Add a prefers-reduced-motion media query in Divi's Custom CSS (Divi > Theme Options > Custom CSS, or the Theme Customizer) that disables scroll effects, transforms, and module animations when reduced motion is requested. Keep any remaining motion subtle and opacity-based rather than large positional movement.

Before
/* Scroll effects + animations applied to all visitors */
.et_pb_section { transform: translateY(80px); }
After
@media (prefers-reduced-motion: reduce) {
  .et_pb_section, .et-waypoint, [class*="et_animated"] {
    transform: none !important;
    opacity: 1 !important;
    animation: none !important;
    transition: none !important;
  }
}

Divi-Specific Tips

  • Audit every layout pack the moment you import it.
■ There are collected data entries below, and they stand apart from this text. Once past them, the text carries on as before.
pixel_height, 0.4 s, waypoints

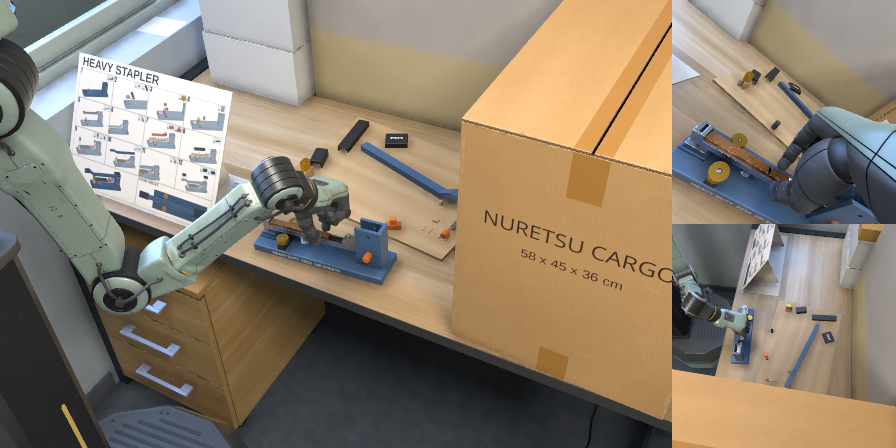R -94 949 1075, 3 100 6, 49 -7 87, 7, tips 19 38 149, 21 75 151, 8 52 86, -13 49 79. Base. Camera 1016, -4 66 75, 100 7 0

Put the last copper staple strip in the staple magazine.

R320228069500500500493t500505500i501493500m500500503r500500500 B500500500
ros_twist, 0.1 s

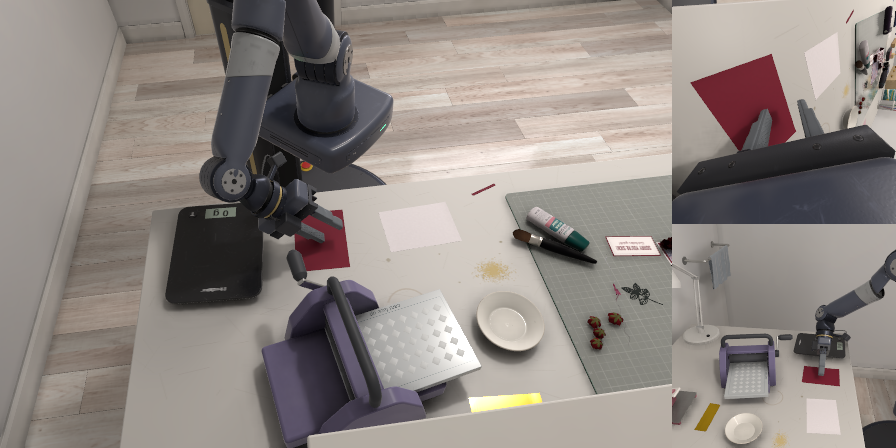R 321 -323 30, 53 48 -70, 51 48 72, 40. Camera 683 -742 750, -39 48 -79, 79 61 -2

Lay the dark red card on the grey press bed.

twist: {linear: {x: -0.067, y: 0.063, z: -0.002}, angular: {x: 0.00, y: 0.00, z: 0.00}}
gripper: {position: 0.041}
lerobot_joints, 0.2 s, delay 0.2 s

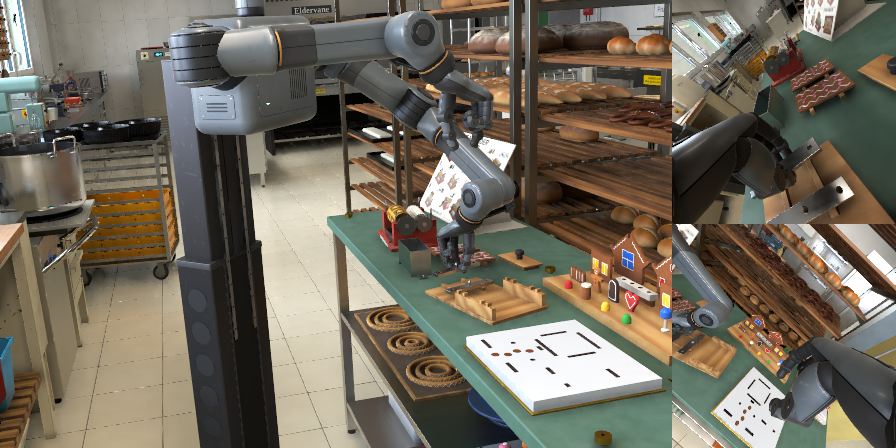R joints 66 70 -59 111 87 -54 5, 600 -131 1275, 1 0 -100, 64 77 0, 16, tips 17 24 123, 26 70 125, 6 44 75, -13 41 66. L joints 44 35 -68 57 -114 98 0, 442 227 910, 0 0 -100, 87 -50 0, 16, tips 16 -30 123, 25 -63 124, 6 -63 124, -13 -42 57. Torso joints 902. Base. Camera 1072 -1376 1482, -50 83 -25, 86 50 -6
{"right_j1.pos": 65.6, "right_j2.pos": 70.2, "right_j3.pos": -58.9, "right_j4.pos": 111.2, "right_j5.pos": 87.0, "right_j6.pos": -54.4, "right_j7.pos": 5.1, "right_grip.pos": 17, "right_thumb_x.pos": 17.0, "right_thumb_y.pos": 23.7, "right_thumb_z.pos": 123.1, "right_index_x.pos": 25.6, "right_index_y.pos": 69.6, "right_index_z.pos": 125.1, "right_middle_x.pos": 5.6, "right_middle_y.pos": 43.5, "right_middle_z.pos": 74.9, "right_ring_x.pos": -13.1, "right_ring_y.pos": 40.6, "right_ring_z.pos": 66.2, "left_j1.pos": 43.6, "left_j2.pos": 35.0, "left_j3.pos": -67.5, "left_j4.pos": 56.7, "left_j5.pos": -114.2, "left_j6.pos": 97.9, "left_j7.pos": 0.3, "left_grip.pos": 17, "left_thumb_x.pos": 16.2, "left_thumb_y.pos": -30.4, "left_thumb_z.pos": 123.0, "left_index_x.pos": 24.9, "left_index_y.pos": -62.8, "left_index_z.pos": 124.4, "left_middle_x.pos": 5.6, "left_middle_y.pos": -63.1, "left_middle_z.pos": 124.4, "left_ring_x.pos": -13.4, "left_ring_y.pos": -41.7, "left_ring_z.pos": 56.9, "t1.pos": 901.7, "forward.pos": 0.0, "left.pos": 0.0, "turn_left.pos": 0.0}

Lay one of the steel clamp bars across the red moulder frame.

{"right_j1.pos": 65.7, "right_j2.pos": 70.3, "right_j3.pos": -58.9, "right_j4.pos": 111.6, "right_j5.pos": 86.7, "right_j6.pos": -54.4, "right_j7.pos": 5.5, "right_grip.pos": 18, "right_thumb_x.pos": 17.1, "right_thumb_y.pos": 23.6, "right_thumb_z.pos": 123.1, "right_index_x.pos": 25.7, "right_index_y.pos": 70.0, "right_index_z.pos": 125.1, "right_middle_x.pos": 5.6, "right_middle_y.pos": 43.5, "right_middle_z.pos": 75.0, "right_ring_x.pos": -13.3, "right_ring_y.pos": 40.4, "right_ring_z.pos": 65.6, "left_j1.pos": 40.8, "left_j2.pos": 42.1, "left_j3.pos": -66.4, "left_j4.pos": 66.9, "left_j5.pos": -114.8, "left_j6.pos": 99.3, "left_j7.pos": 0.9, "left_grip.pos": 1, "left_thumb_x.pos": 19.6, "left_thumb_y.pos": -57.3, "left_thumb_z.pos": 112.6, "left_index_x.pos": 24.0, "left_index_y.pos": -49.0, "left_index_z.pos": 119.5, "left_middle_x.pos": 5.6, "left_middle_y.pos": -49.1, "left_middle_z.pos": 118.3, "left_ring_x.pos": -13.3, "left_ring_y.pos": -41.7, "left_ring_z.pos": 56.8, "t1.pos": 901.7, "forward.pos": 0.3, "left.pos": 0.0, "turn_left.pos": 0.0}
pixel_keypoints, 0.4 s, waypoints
The design that makes Divi fast also imports that design's accessibility problems: duplicate H1s, light-gray text, pale buttons, and autoplaying sliders. Fix them before you build on top.
  • Set a global heading plan and reflect it in module Title Heading Level dropdowns: one H1 (usually the Fullwidth Header or page title), then H2/H3 in reading order. Control size with font settings, never with the heading level.
  • Fix contrast at the source. Set body text, link, and button colors in the Divi Theme Customizer and as Global Colors so a single change corrects every page, then verify each pairing with a contrast checker including hover/focus states.
  • Turn off slider auto-animation by default. If marketing requires it, add a visible, keyboard-operable pause control and pause-on-hover/interaction. A static Fullwidth Header is almost always the more accessible hero.
  • Toggle, Accordion, and Tabs modules usually need an ARIA/keyboard assist via a Code module or theme JavaScript: expose aria-expanded on toggle/accordion headers and apply the tablist pattern (roles + arrow keys) to tabs.
  • Test the published page with the keyboard and a screen reader, not the Divi Builder preview. Tab order, autoplay, focus handling, and module ARIA only behave like production on the live front-end.

axe DevTools

Browser extension that scans the published Divi page for WCAG violations and gives specific fixes. Run it on the live front-end with sliders, toggles, tabs, and forms in place rather than on the builder preview.

WAVE by WebAIM

Visual evaluator that flags missing alt text, empty links, contrast failures, and heading-order issues directly on the rendered page, useful for pinpointing which Divi module is at fault for non-technical owners.

WebAIM Contrast Checker

Check Divi layout-pack and Theme Customizer colors (body text, links, button text on fill) against 4.5:1 and 3:1. Setting corrected values as Global Colors fixes contrast across the whole site.

NVDA + Firefox / VoiceOver + Safari

Manual screen-reader testing verifies heading announcements, toggle/accordion state, tab navigation, and slider behavior on Divi sites, things automated scanners cannot judge for announcement quality.

Lighthouse (Chrome DevTools)

Built-in Chrome audit that catches common Divi issues like low contrast and missing accessible names. Treat a high score as necessary but not sufficient and combine it with manual keyboard and screen-reader testing.